Alexander van der Capellen came from a respected old family that had lived in the County of Zutphen since the middle of the 14th century . He was the son of Gerlach van der Capellen van Rysselt and Margareta Schimmelpenninck van der Oye. He studied history and law at the University of Leiden and also made rapid progress in his free time in learning the Arabic language, as Gerhard Johannes Vossius praised in his funeral address given in 1624 in Leiden to Thomas Erpenius , Alexander van der Capellen's teacher.

After completing his studies, Alexander van der Capellen traveled to various foreign areas; in particular he lived in France for several years. In 1620 he returned to his homeland.

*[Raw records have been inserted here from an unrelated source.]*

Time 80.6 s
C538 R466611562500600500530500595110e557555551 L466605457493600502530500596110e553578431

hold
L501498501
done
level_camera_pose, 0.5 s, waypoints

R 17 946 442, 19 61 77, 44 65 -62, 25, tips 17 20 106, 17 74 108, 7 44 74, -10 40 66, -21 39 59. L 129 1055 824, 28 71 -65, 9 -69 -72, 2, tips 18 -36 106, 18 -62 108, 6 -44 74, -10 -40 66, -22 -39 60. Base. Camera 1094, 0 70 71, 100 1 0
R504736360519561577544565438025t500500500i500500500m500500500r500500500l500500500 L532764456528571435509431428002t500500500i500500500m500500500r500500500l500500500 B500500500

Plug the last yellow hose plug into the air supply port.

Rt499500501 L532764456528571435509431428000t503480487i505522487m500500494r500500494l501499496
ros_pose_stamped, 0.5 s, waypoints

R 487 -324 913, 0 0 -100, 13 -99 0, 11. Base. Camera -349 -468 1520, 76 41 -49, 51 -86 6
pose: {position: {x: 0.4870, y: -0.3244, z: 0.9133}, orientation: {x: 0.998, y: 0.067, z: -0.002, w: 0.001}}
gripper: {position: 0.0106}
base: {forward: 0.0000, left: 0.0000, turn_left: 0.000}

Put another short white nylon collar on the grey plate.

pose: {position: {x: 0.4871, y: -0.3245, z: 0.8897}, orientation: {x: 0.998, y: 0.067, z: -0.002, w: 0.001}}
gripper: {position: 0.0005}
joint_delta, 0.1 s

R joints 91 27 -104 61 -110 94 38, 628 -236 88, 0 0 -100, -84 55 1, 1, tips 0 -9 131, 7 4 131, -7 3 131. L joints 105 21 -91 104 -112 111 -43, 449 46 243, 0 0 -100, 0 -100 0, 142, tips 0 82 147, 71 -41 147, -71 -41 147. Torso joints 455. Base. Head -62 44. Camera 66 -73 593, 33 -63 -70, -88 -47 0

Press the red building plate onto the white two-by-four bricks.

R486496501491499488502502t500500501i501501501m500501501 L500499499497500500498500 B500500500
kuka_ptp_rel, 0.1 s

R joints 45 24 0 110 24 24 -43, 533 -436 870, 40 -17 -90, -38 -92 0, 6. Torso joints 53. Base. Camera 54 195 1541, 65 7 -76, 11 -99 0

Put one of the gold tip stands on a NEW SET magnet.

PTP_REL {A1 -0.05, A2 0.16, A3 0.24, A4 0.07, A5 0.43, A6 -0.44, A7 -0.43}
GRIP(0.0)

Four years later, in 1624, he was accepted into the knighthood of the County of Zutphen, then a member of the Chamber of Accounts and judge in the Doesburg district . When he married Emilia van Zuylen van Nyevelt in 1626, she brought him the rule of Aartsbergen as a dowry in the marriage.

From 1635 Alexander van der Capellen was an advisor to Friedrich Heinrich , the governor of the United Netherlands , and a close friend of his son Wilhelm II , whose actions he nevertheless openly criticized at times. When the estates of the province of Holland decided in 1650 to reduce their troops and thereupon Wilhelm II and the other Dutch provinces resolutely opposed this measure, Alexander van der Capellen stood entirely on the side of the governor and admonished the Dutch in particular to Dordrecht, but other cities also directed manifestos to subordinate themselves again to Wilhelm's leadership. Jan Wagenaar and other early Dutch historians have accused him of being a completely obedient partisan of Wilhelm and of giving him some pernicious advice. He was supposed to have been the main initiator of the arrest of reluctant members of the Dutch estates and the governor's coup d'état against Amsterdam . He partially refuted these allegations in his memoirs, which reached from 1621 to 1654 and were published by his descendant Robert Jasper van der Capellen from 1777 to 1778, portraying him as a man loyal to the House of Orange, but also a very moderate and peace-loving man. His consistently credible memorabilia also sheds interesting light on the epoch in Dutch history when the Protestant republic successfully fought off the last onslaught of the Spanish Habsburgs . After Wilhelm's death (1650) Alexander van der Capellen lost his political influence and died in Dordrecht in 1656.